The LINC fits in your hand to reduce contact on surfaces. For added protection, there's an anti-microbial coating to help eliminate picked up viruses.
"Any step we can do to eliminate the germ transfer is a step forward to getting us living normally," said Crosby.
For more information about the LINC, visit www.lincedc.com
Finally, the feel good story of the week.

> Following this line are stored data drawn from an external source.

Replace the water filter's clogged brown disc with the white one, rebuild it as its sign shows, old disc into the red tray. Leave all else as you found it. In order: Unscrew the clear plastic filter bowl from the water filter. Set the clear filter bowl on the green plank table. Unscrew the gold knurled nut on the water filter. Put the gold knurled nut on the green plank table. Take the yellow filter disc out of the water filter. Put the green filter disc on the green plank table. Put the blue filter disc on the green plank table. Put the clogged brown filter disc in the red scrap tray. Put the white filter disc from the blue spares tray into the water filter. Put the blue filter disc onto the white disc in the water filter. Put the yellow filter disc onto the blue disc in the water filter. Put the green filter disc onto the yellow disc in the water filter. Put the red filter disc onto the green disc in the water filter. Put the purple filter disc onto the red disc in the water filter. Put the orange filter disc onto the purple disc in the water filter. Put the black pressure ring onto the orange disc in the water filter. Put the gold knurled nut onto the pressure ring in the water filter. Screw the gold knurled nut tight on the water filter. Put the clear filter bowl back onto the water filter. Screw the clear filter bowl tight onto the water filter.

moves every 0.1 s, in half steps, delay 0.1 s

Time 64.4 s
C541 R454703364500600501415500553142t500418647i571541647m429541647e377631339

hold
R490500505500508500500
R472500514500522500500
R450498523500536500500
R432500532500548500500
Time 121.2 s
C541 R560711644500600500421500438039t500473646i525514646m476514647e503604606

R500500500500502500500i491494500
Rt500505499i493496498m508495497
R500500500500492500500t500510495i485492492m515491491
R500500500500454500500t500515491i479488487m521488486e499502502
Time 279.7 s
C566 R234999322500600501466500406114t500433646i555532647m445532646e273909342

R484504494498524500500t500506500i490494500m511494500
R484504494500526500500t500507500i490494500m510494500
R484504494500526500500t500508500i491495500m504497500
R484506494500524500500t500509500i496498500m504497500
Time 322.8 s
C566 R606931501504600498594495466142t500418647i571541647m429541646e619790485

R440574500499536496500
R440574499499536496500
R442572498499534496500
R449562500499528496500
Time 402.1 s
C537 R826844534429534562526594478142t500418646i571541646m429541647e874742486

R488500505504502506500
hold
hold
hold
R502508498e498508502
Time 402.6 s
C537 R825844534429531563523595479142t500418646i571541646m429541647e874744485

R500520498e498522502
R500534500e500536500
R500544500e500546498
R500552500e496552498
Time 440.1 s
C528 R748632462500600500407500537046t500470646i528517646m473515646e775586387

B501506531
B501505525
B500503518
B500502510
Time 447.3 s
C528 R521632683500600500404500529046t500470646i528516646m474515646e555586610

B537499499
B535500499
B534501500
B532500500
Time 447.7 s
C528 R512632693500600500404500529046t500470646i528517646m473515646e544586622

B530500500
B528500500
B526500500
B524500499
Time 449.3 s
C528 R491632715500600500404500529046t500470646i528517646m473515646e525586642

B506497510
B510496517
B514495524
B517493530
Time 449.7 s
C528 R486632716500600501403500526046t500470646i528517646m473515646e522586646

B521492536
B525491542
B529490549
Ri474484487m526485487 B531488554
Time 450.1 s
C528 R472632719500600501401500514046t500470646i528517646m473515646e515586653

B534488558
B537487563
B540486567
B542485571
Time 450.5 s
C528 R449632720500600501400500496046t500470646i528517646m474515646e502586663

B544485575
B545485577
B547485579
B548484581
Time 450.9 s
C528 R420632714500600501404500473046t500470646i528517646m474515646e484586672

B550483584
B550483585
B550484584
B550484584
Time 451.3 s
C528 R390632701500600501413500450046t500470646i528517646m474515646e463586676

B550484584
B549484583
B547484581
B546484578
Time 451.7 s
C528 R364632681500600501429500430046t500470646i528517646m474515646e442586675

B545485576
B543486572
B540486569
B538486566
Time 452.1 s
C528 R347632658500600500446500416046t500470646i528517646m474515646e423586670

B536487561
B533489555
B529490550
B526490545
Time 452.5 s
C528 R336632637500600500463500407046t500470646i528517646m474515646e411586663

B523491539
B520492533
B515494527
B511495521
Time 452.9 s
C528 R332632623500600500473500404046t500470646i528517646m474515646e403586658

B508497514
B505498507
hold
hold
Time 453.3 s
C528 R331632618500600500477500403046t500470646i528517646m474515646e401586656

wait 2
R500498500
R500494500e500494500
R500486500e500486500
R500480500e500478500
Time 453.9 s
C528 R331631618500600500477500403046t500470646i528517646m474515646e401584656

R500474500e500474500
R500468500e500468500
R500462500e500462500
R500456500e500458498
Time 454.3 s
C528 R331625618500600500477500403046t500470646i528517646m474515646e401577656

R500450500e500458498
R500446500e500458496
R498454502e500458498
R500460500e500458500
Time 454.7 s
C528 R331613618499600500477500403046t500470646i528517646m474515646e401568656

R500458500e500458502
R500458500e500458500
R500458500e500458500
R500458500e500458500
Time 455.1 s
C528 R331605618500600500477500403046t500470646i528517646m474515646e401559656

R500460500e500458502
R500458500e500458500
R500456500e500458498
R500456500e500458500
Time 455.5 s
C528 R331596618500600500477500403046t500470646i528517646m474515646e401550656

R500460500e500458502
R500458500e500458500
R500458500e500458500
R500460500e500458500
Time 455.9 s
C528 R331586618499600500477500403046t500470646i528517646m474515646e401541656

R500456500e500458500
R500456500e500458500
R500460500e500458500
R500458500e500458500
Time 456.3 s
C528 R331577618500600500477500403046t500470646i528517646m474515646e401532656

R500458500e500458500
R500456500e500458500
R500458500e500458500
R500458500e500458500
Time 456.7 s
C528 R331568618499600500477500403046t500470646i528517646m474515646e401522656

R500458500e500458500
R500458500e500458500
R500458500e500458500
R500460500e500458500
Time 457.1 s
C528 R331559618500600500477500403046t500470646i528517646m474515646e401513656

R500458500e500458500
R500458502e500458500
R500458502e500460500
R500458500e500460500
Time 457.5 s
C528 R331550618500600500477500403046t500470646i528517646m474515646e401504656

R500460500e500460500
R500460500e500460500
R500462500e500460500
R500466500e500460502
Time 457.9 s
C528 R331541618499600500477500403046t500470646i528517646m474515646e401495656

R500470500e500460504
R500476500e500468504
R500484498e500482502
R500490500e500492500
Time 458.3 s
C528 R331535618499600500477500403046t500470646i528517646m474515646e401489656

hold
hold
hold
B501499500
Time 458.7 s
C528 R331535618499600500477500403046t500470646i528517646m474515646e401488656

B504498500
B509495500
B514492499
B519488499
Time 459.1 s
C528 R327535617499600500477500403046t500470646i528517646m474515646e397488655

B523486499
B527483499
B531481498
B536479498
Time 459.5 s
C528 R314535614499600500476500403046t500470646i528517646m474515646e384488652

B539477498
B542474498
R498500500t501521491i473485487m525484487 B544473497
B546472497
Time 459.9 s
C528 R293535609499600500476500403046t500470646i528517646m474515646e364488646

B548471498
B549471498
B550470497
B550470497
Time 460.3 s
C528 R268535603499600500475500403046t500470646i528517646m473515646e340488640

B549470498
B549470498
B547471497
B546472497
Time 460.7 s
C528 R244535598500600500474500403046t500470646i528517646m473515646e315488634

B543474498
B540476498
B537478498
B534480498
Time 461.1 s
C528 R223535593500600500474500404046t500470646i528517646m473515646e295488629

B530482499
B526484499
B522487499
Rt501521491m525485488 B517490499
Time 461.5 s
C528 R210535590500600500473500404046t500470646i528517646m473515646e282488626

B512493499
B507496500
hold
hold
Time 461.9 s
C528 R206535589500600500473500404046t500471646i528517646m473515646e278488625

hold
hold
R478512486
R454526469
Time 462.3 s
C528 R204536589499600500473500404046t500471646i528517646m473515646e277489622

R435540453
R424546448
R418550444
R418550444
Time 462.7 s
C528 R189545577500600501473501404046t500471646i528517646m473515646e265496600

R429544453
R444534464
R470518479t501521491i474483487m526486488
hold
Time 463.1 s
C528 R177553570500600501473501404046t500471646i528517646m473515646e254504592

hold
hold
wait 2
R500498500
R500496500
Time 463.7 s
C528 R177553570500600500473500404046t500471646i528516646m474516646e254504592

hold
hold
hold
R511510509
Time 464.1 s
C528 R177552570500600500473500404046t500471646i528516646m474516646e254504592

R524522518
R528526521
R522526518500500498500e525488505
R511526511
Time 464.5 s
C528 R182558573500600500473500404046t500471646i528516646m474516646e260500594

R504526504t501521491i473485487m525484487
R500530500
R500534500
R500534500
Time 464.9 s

Toronto Raptors President Masai Ujiri delivered a huge assist to CFRA technical producer Brian Fraser as he battles leukemia.
This week, Fraser shared a personal message he received from the Raptors president to lift his spirits.
"Hi Brian, what's going on? I heard you've been a warrior," said Ujiri in the message recorded in June.
"I just wanted to send you a message not just from me but from the whole Raptors family. We're wishing you the best of health. Stay strong. You are going to beat everything you are fighting."
Ujiri invited Fraser to a future Raptors game as his personal guest.